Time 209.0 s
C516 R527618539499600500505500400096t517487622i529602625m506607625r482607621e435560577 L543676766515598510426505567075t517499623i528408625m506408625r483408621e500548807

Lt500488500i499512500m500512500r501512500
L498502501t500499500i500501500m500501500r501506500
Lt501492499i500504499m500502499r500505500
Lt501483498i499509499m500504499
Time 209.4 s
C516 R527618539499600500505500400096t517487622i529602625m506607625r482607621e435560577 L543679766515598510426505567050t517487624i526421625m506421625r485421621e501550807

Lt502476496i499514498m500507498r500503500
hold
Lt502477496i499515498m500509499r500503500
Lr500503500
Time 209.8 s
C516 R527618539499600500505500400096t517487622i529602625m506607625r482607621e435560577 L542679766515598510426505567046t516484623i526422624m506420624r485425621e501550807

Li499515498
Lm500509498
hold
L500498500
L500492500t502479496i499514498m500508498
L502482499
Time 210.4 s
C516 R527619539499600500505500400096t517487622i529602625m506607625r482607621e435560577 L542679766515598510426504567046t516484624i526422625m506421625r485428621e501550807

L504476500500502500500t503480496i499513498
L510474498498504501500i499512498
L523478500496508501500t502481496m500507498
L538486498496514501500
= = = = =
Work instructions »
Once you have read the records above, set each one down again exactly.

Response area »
Time 209.0 s
C516 R527618539499600500505500400096t517487622i529602625m506607625r482607621e435560577 L543676766515598510426505567075t517499623i528408625m506408625r483408621e500548807

Lt500488500i499512500m500512500r501512500
L498502501t500499500i500501500m500501500r501506500
Lt501492499i500504499m500502499r500505500
Lt501483498i499509499m500504499
Time 209.4 s
C516 R527618539499600500505500400096t517487622i529602625m506607625r482607621e435560577 L543679766515598510426505567050t517487624i526421625m506421625r485421621e501550807

Lt502476496i499514498m500507498r500503500
hold
Lt502477496i499515498m500509499r500503500
Lr500503500
Time 209.8 s
C516 R527618539499600500505500400096t517487622i529602625m506607625r482607621e435560577 L542679766515598510426505567046t516484623i526422624m506420624r485425621e501550807

Li499515498
Lm500509498
hold
L500498500
L500492500t502479496i499514498m500508498
L502482499
Time 210.4 s
C516 R527619539499600500505500400096t517487622i529602625m506607625r482607621e435560577 L542679766515598510426504567046t516484624i526422625m506421625r485428621e501550807

L504476500500502500500t503480496i499513498
L510474498498504501500i499512498
L523478500496508501500t502481496m500507498
L538486498496514501500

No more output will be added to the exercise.